URL filtering

Introduction

URLBL filtering consists to extract all URLs from the body of the message and check the domain part against a blacklist.

Although it's possible to create your own blacklist of URLs, j-chkmail distributes a modified version of SURBL blacklist. SURBL is a very interesting blacklist as they don't include domain names if they appear in legitimate messages. This means a very low false positive rate.

You can integrated the blacklist of URLs in two ways :

  • Local BerkeleyDB database - this is the preferred way as BerkDB database queries are much faster than DNS queries. You can rsync the blacklist database once a day.
  • DNS blacklist - the filter will query a public DNS server. If you run a high volume mail server (e.g. a hundred thousand messages a day), you can have a copy of surbl zone at your DNS. Check :http://www.surbl.org/faq.html#high-volume.

The list distributed by j-chkmail (BerkeleyDB format) contains SURBL data augmented by some few domains inserted by j-chkmail maintainer.

Configuration

  • Enable it !

j-chkmail.cf

# SPAM_URLBL
#     Do pattern matching
#  Syntax : -----
#     VALUES :  NO  YES 
SPAM_URLBL                         YES
  • If you want to use the Berkeley DB format, enable this line :

j-chkmail.cf

# DB_URLBL
#     Database Real-Time URL Blacklist (used for content checking)
#  Syntax : -----
DB_URLBL                  j-urlbl.db     
  • If you prefer the DNS format, enable this one :

j-chkmail.cf

# DNS_URLBL
#     DNS Real-Time URL Blacklist (used for content checking)
#  Syntax : RBL[/CODE[/SCORE]] - multi.surbl.org/127.0.0.1/10
DNS_URLBL                 multi.surbl.org         
Enable only one format : DNS or Berkeley DB, but not both !
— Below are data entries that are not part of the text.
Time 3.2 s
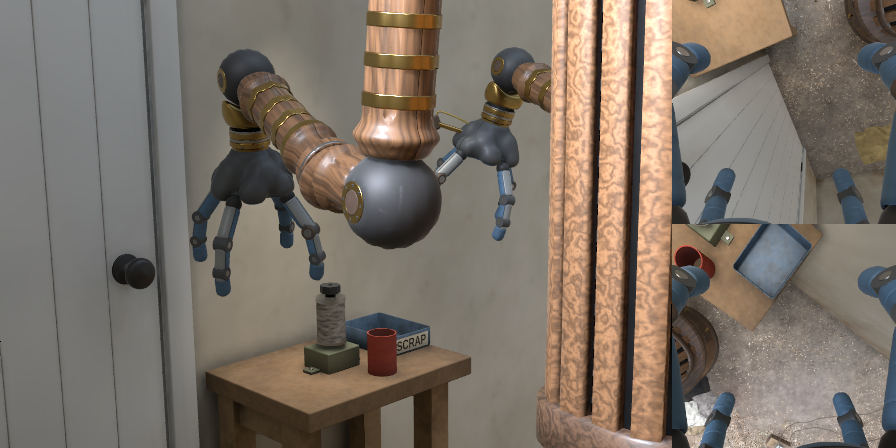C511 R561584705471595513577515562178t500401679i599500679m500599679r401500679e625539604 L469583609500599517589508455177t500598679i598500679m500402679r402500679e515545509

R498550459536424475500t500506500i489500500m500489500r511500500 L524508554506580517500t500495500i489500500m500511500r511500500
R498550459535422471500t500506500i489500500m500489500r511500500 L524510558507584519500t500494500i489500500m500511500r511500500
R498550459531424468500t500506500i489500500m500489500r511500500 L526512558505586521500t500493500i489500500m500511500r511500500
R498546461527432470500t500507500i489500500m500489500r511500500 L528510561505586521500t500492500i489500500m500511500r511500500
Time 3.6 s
When to choose DNS format or BerkeleyDB format ?

  • BerkeleyDB queries are much much faster
  • BerkeleyDB remove all dependency of your server from external ressources.
  • BerkeleyDB needs a copy of all data in your computer - you'll need to set up three times the size of database - roughly 300 MBytes.
  • With the DNS format, the only thing you need to do is to configure the DNS_URLBL line.

URL blacklist database

URL blacklisted database are saved inside /var/jchkmail/cdb directory. You'll find two files there :

  • j-urlbl.txt - text version of the the blacklist.
  • j-urlbl.db - Berkeley DB version of text file. This is the format effectively handled by the filter.
Disk space required by URL blacklist database is three times its size. Currently, its size is almost 100 MB, so the required space is almost 300 MB.

Don't remove the j-urlbl.txt file. This file MUST be kept there, as it's used during database update to save bandwidth. If the file is there only the differences will be transfered. Maybe network bandwidth isn't a problem to you, but it may be to the rsync server.
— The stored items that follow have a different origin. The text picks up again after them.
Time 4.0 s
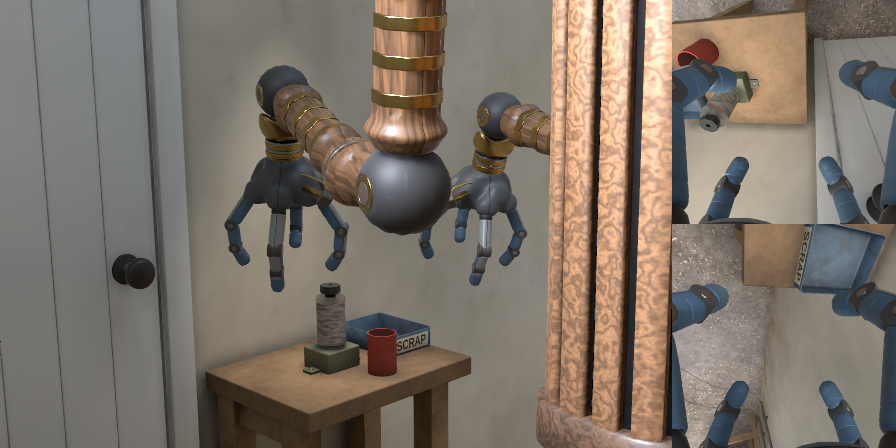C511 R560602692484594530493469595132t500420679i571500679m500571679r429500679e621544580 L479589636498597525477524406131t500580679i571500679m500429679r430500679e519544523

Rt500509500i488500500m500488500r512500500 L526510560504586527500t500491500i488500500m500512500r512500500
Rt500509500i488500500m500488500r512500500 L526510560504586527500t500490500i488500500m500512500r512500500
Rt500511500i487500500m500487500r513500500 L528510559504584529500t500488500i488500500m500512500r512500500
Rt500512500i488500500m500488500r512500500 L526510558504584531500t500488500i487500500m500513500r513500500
the content of the text file is as follow:

/var/jchkmail/cdb/j-urlbl.txt

URLBL:zzzxzaasdx.com                           20:0:127.1.0.7:multi.surbl
URLBL:zzzyf.com                                20:0:127.1.0.7:multi.surbl
URLBL:zzzzzzzzzzzzzzzzzzzz.org.uk              20:0:127.1.0.7:multi.surbl
URLBL:130kg.com                                20:0:127.2.0.1:j-chkmail
URLBL:20fr.com                                 20:0:127.2.0.1:j-chkmail
URLBL:2288.org                                 20:0:127.2.0.1:j-chkmail

Just run make in that directory when touching the text database manually

Getting and Syncing database

You can find a script in source directory etc/get-urlbl.org. Rename that file and put it where you like, then launch it once a day in crontab. The result file is a big text file of 1.2M lines

URLBL database hacking

  • Modifying original database - You can modify scores of the original database or use a whitelist with the cvt-urlbldb script. The whitelist file is a text file with one domain per line.

Syntax and Example

Syntax :
cvt-urlbldb [-s newscore] [-w whitelist] [-o source] inputfile > outputfile

Exemple :
cvt-urlbldb -s 30 -w urlwl.txt -o multi j-urlbl.txt > j-urlbl-local.txt
  • Creating your own database or URLs - To create your own database, you can use the mk_dbin script. The input file is a text file with one domain per line.

Syntax and Example

Syntax :
mk_dbin [-s score] [-c code] -o source

Example :
mk_dbin -s 25 -c 127.1.0.1 -o local localbl.txt > j-urlbl-local.txt

  • You can concatenate multiple URLBL text files. If one entry was already found in another file, the first one is taken into account. So, order is important.
  • Look at /var/jchkmail/cdb/Makefile and /var/jchkmail/cdb/get-urlbl files. You'll probably need to modify the Makefile you'll find inside /var/jchkmail/cdb
  • You may eventually need to modify /etc/mail/jchkmail/j-chkmail.cf file to indicate the new database file : URLBL_DB configuration option.
  • Take care to not move or change the j-urlbl.txt file used by rsync.

Logging

Look at DBURLBL which showed that this mail has been rejected

/var/log/j-chkmail

Mar  4 17:08:18 mx0 j-chkmail[7771]: [ID 000000 local5.info] 47CD73F2.001 Connect from emailer99-151.emv1.net
Mar  4 17:08:21 mx0 j-chkmail[7771]: [ID 000000 local5.info] 47CD73F2.001 Bayes filter score :  0.685
Mar  4 17:08:21 mx0 j-chkmail[7771]: [ID 000000 local5.notice] 47CD73F2.001 DBURLBL : trc1.emv2.com :  20 BLACKLISTED in DBURLBL:j-chkmail
Mar  4 17:08:21 mx0 j-chkmail[7771]: [ID 000000 local5.notice] 47CD73F2.001 SPAM CHECK - M02 NB HTML > PLAIN : 1 0
Mar  4 17:08:21 mx0 j-chkmail[7771]: [ID 000000 local5.info] 47CD73F2.001 ORACLE - M02 text/html without text/plain (   0.2)
Mar  4 17:08:21 mx0 j-chkmail[7771]: [ID 000000 local5.notice] 47CD73F2.001 : SMQID=(NOID), Callback=(eom), Why=(Content Check : B=0.685 U=20 R=0
           O=0 -> G=1.082), PeerAddr=(84.14.99.151), PeerName=(emailer99-151.emv1.net), MAIL=(<email@club-prive.emv1.net>), NbRCPT=(1/1), RCPT=(<l
           XXX@univ.fr>), HeaderFrom=('Club-prive.fr' <email@club-prive.emv1.net>), Scores=(R=0 U=20 O=0 B=0.685 ->  1.082), Size=(6437), Reply
           =(550 5.7.1 Sorry, this message is being rejected as it seems to be a spam !)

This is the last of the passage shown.